I checked loki stack pods and minio's time zone ,they are all the same : Mon, 31 Oct 2022 01:48:16 +0000

broferek commented 1 year ago

I have the same problem. Every day at midnight, it crashes. I run Loki 2.6.1 in a Podman container.

Both Loki and Minio containers are set up in UTC time zone as well. However, the server on which the containers run was set to CET. I have just tried to change the timezone of the server to UTC.

I'll let you know in the coming days if it improves the situation.

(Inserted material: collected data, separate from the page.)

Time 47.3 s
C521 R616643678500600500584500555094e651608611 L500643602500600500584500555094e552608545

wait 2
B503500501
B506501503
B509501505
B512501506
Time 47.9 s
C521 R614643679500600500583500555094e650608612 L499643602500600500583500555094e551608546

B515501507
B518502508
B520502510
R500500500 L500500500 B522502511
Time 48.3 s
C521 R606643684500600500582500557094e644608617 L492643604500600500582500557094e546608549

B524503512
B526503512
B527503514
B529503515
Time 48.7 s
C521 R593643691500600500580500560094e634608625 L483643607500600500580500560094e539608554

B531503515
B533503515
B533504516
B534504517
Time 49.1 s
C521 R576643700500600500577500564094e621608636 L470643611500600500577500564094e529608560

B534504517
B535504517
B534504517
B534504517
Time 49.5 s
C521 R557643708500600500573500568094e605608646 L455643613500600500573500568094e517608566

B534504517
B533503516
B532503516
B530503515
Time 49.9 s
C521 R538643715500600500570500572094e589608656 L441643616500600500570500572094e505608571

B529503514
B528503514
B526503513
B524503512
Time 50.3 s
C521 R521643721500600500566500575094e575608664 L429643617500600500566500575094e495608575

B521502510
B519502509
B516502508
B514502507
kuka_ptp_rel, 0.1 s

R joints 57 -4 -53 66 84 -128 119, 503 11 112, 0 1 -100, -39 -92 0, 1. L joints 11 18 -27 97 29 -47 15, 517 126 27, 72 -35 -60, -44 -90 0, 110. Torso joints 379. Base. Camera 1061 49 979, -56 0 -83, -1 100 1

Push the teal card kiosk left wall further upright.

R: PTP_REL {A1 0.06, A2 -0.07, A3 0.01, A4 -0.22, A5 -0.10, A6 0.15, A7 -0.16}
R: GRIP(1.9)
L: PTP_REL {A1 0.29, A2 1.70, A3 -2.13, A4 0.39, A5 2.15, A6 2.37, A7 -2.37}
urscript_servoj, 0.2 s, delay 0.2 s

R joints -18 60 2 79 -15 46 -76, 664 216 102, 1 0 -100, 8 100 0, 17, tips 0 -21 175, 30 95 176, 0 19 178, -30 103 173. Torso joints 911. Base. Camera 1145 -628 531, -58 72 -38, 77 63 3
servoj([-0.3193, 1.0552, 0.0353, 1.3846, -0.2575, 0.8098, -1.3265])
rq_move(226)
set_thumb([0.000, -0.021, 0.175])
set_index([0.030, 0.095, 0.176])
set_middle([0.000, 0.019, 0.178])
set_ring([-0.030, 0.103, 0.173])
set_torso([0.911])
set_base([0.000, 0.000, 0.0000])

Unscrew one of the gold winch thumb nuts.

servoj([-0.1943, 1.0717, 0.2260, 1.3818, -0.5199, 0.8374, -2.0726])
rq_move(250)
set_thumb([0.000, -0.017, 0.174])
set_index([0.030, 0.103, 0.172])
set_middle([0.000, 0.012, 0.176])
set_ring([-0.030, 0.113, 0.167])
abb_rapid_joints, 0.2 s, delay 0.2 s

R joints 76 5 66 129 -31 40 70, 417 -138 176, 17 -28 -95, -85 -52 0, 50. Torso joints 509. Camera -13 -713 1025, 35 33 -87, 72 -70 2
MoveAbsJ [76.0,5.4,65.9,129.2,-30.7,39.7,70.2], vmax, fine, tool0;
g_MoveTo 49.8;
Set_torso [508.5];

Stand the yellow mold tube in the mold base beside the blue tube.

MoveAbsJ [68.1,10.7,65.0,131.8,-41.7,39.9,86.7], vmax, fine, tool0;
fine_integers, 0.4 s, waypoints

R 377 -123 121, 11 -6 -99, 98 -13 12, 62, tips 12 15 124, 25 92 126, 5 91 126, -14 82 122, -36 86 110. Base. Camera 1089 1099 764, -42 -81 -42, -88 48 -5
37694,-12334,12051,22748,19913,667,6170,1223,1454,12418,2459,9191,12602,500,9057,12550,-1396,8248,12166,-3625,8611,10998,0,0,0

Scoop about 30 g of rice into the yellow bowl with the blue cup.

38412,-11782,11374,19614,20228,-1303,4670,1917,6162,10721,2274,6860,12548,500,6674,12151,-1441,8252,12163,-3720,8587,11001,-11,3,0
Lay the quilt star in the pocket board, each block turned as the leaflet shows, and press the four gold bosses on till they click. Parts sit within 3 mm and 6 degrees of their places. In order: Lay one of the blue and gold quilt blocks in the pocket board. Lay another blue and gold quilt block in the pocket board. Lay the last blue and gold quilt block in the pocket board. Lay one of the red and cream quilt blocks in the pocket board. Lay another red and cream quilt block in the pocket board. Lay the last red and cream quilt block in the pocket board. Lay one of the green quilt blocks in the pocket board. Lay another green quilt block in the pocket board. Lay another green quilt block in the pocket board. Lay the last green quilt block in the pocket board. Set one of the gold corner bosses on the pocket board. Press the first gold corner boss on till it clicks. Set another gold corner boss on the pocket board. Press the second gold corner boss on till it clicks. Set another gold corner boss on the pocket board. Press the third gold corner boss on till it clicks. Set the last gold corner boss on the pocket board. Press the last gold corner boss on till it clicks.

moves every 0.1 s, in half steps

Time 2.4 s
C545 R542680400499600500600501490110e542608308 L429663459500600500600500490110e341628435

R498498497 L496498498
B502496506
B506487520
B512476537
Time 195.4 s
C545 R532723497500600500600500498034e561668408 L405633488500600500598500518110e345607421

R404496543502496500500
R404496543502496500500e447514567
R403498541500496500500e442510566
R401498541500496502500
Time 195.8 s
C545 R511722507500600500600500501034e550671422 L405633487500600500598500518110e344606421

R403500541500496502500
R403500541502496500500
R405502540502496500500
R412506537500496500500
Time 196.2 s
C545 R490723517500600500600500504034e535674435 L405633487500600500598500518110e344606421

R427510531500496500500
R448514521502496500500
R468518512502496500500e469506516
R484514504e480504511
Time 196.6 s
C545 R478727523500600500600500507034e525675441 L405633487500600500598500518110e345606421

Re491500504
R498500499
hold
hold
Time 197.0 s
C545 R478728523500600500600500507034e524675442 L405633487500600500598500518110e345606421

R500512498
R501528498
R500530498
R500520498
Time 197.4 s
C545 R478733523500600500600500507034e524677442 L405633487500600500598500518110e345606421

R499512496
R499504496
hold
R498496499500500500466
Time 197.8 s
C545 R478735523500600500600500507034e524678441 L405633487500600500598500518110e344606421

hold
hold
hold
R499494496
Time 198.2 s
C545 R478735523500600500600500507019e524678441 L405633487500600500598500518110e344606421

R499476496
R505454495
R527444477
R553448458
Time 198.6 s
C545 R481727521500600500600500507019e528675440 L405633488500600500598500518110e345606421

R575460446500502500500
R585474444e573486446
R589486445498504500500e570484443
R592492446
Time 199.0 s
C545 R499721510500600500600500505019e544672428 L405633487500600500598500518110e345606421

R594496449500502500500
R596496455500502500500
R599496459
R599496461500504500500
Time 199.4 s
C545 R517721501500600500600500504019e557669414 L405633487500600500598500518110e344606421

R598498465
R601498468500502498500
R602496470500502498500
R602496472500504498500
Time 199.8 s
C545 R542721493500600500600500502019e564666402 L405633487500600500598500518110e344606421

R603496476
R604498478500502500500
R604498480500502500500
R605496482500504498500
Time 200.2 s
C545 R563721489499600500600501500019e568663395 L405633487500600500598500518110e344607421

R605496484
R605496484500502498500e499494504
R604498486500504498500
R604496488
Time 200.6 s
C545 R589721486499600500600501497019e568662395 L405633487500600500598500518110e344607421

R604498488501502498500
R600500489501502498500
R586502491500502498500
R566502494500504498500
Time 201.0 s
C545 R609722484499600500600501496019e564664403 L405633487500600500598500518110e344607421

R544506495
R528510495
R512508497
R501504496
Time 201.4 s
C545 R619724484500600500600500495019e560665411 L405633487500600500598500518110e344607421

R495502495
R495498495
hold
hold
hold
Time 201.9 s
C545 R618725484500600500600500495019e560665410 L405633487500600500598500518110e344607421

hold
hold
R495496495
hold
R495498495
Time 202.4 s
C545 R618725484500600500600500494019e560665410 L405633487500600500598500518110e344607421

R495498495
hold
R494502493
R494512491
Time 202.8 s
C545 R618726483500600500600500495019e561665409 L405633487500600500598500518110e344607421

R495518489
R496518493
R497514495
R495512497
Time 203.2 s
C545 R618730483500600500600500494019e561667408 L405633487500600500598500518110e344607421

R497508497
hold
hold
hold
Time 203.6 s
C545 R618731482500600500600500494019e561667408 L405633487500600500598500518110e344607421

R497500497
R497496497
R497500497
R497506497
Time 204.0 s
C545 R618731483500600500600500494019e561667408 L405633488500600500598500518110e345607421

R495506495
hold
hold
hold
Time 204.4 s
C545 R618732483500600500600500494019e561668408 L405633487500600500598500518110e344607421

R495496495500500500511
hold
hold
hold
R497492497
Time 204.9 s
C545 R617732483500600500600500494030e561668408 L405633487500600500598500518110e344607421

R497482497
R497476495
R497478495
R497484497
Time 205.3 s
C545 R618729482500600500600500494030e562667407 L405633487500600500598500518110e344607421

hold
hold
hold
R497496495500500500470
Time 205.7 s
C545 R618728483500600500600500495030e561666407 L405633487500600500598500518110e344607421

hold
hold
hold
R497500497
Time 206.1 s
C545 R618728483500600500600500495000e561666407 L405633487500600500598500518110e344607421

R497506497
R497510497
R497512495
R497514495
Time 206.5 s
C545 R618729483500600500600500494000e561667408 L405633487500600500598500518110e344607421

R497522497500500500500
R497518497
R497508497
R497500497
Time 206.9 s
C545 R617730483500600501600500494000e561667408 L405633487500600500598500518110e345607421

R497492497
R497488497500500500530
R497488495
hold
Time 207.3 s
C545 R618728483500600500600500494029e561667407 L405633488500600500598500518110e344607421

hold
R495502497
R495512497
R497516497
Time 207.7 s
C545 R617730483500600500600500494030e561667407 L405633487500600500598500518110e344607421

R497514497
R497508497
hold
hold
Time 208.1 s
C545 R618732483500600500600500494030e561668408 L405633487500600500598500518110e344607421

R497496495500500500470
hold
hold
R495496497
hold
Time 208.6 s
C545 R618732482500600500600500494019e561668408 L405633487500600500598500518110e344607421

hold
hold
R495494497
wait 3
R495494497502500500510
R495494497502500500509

DylanGuedes commented 1 year ago

check compactor logs too

supercodershot commented 1 year ago

@DylanGuedes just these pods ,which logs should check? 未命名1668071537

DylanGuedes commented 1 year ago

ohh you're not running a compactor (compactor: enabled: false on the helmchart), so no worries. It could only be the culprit if you were running one.

supercodershot commented 1 year ago

@DylanGuedes Thanks , should I enable compactor? or plus replicas to 2 or more ?

supercodershot commented 1 year ago

@broferek How is it goging ?

broferek commented 1 year ago

@supercodershot it didn't crash this night. I'll review it again on Monday and let you know.

broferek commented 1 year ago

It crashed again this night so unfortunately it is not the solution to our problem.

DylanGuedes commented 1 year ago

It crashed again this night so unfortunately it is not the solution to our problem.

didn't you find anything useful in the logs? even running with log-level=debug? does all queriers crash or just a few of them? did they crash for running OOM or for a panic? do they crash at midnight UTC or in your local timezone?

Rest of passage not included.